When I was a kid, one of the strangest places we could visit--and, perhaps, the most gruesome--was the Army Medical Museum, now called the National Museum of Health and Medicine. In my day, it was housed downtown in one of the many so-called temporary buildings, left over from the FDR administration to accommodate the expanded government for the recovery from the Great Depression and then the conduct of World War II. (Since the change in the museum’s designation, it’s moved to different quarters on the grounds of Walter Reed Army Medical Center.) One exhibit was a display on the assassination of Abraham Lincoln which included not only John Wilkes Booth’s derringer but the vertebrae removed from Lincoln’s body where the fatal bullet had penetrated. Other exhibits in this odd collection resemble a Ripley’s Believe It or Not museum (like the one I remember on Times Square when I was little--a mid-20th-century version of Barnum’s dime museum). On display in huge glass bottles and jars were limbs with elephantiasis, the fetus of conjoined twins, the lungs of a smoker (compared with those of a coal miner and an iron miner), the tongue and throat of a person who choked to death on dentures, among other grim--but often instructive--items. Established in 1862, the museum was described by its founder, Army Surgeon General William Hammond, as a collection of "all specimens of morbid anatomy, surgical or medical, which may be regarded as valuable." The Washington Post, however, puts it more succinctly: a visit produces a “shiver-inducing, stomach-churning sensation.”

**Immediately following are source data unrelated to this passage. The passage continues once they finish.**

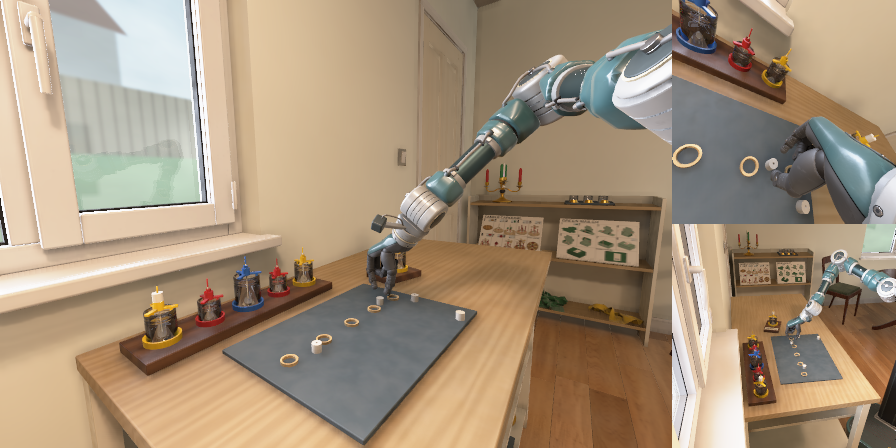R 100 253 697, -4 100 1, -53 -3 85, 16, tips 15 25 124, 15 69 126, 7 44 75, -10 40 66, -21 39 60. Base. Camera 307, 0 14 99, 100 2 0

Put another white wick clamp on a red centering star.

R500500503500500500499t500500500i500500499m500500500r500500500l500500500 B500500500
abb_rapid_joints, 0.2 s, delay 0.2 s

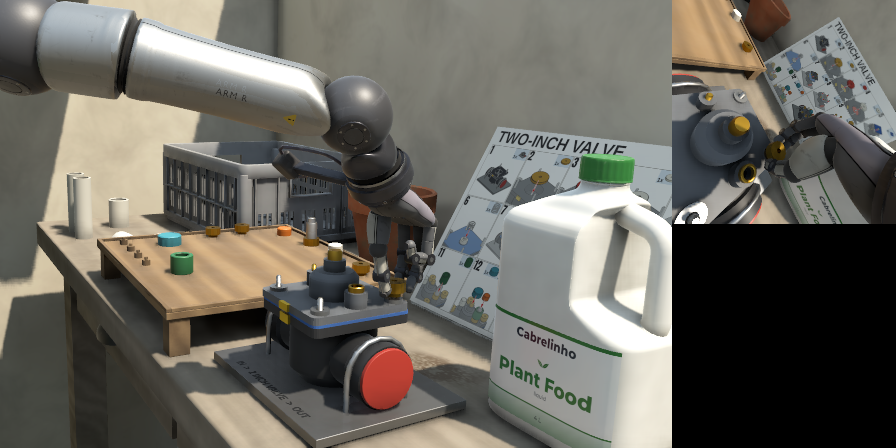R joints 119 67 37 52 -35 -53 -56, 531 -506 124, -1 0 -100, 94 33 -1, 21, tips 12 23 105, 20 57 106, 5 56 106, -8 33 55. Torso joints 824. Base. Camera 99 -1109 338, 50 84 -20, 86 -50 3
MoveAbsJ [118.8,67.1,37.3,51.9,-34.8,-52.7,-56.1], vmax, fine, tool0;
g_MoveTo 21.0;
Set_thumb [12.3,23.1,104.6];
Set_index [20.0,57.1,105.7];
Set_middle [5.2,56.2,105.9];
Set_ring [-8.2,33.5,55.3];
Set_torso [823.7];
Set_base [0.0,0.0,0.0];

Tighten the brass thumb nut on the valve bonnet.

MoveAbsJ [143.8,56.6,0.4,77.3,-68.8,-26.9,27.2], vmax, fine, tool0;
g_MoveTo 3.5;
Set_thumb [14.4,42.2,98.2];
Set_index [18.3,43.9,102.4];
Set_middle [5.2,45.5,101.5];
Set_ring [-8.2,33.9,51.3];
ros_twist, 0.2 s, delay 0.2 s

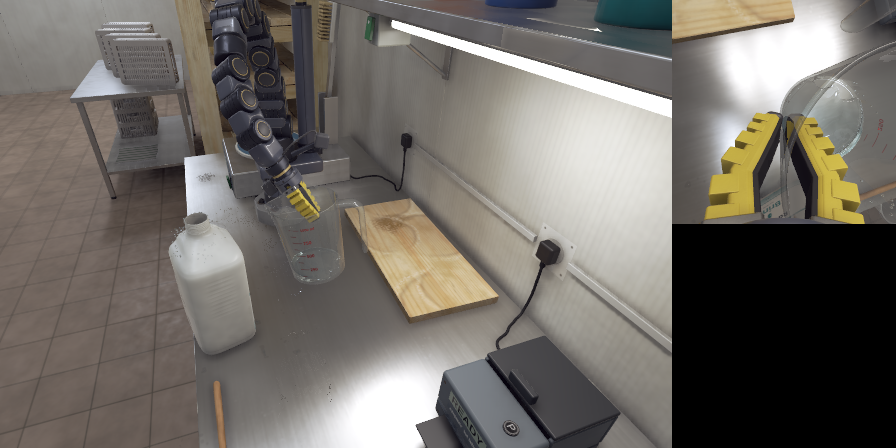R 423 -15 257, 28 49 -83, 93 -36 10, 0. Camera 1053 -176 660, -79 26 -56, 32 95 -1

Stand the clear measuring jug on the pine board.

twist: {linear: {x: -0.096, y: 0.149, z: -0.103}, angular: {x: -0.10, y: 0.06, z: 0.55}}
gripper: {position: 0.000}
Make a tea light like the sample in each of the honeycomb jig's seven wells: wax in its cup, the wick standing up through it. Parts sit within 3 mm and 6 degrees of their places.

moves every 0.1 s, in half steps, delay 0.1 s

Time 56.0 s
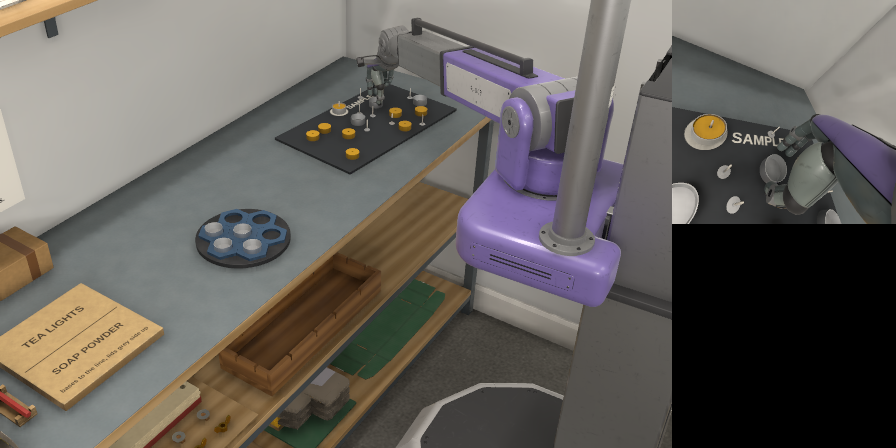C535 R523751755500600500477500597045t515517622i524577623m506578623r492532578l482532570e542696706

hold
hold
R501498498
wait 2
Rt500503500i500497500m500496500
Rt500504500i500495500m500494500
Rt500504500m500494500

Other Washington collections include the Newseum, devoted to the news business; the Folger Shakespeare Library, home of the largest collection of Shakespeare materials in the world; the National Archives, where the nation’s founding documents, as well as other historic and significant papers, are kept; the National Building Museum, which focuses on design and architecture; and the National Museum of Crime and Punishment, a relatively new exhibition whose charter is clear from its name. (The entrance to the NMCP, like many such places, is controlled by chains on movable stanchions--but these are fashioned from handcuffs!) And I’m not even counting the government agencies, like the FBI or the Bureau of Printing and Engraving, which have their own displays; the museums and exhibits in nearby Maryland and Virginia; historic sites like Ford’s Theatre, Mount Vernon, Hillwood, and Tudor Place, or the historic downtowns of places like Alexandria, Virginia, or Frederick, Maryland (anyone remember Barbara Fritchie?). One of the most fascinating, however, is the eight-year-old International Spy Museum on Northwest F Street in downtown D.C, right across the street from the National Portrait Gallery and the National Museum of American Art and a short walk from the Verizon Center.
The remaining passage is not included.